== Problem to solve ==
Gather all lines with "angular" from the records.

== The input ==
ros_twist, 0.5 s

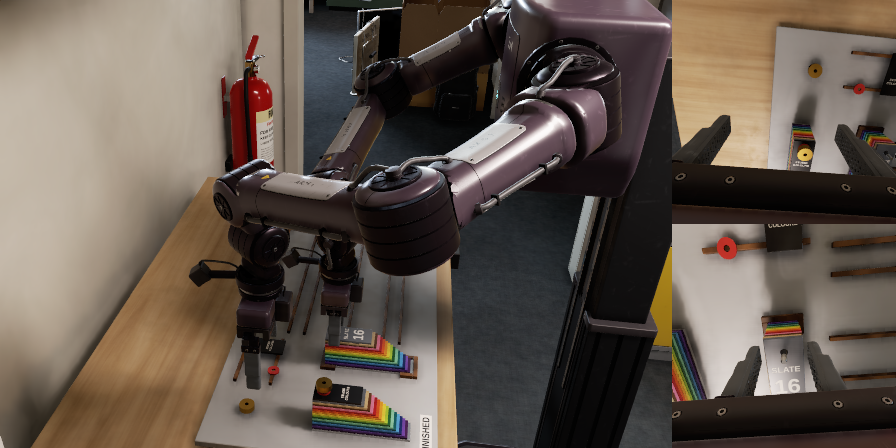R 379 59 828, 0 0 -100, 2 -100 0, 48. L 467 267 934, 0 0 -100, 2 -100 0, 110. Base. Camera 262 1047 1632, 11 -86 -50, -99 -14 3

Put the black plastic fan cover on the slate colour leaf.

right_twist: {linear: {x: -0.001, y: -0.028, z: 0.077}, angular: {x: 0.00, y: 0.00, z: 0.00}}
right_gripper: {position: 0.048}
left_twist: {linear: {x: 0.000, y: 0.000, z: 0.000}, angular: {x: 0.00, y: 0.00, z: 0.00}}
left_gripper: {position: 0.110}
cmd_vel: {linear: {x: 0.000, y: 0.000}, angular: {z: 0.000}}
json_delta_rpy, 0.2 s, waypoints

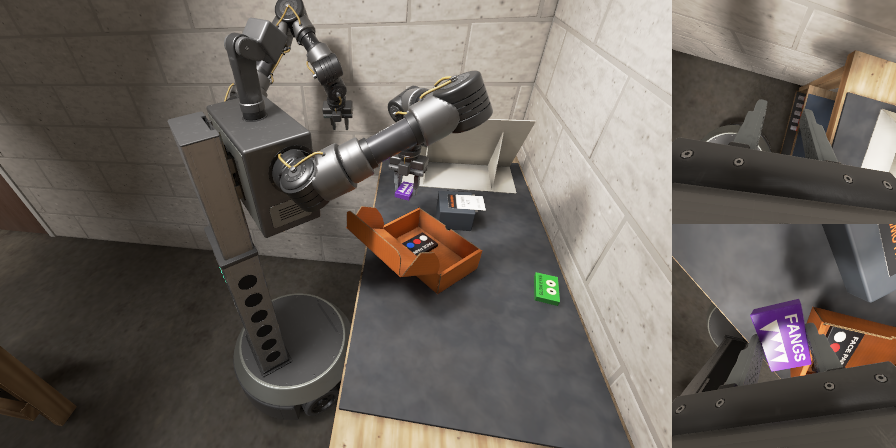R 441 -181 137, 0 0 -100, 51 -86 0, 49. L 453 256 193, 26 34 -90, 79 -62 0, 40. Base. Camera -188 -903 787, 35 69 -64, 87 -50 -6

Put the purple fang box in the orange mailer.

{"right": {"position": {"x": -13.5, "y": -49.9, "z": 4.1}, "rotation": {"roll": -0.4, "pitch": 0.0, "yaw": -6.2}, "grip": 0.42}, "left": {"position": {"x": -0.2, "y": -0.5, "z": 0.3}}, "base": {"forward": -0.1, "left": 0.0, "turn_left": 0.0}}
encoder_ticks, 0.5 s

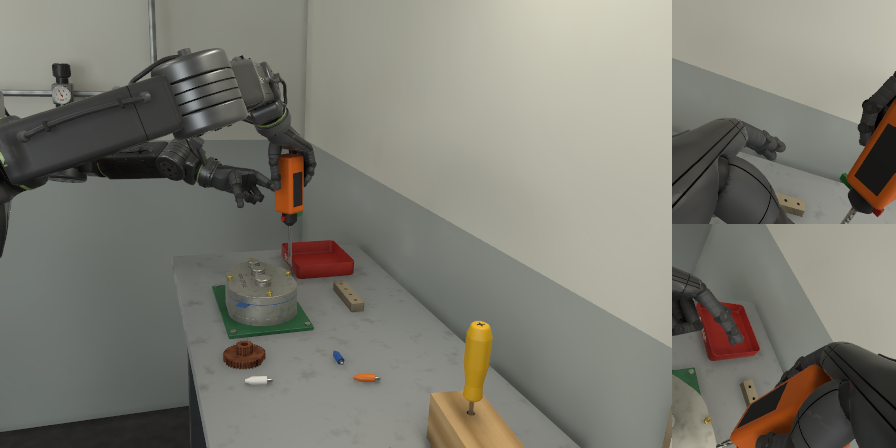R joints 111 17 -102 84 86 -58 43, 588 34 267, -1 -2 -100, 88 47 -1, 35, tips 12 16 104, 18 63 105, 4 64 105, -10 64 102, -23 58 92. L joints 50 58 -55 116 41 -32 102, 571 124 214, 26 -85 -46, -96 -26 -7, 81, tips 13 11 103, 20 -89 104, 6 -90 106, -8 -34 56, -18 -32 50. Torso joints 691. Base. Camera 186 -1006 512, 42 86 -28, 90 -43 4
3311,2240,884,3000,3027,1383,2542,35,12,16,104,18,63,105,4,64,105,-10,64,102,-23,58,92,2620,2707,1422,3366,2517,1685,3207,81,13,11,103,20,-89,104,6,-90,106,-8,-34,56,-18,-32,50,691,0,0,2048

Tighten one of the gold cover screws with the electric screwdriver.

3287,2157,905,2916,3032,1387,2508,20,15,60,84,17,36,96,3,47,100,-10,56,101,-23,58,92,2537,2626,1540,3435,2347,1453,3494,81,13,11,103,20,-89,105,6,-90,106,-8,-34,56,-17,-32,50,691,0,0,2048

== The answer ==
right_twist: {linear: {x: -0.001, y: -0.028, z: 0.077}, angular: {x: 0.00, y: 0.00, z: 0.00}}
left_twist: {linear: {x: 0.000, y: 0.000, z: 0.000}, angular: {x: 0.00, y: 0.00, z: 0.00}}
cmd_vel: {linear: {x: 0.000, y: 0.000}, angular: {z: 0.000}}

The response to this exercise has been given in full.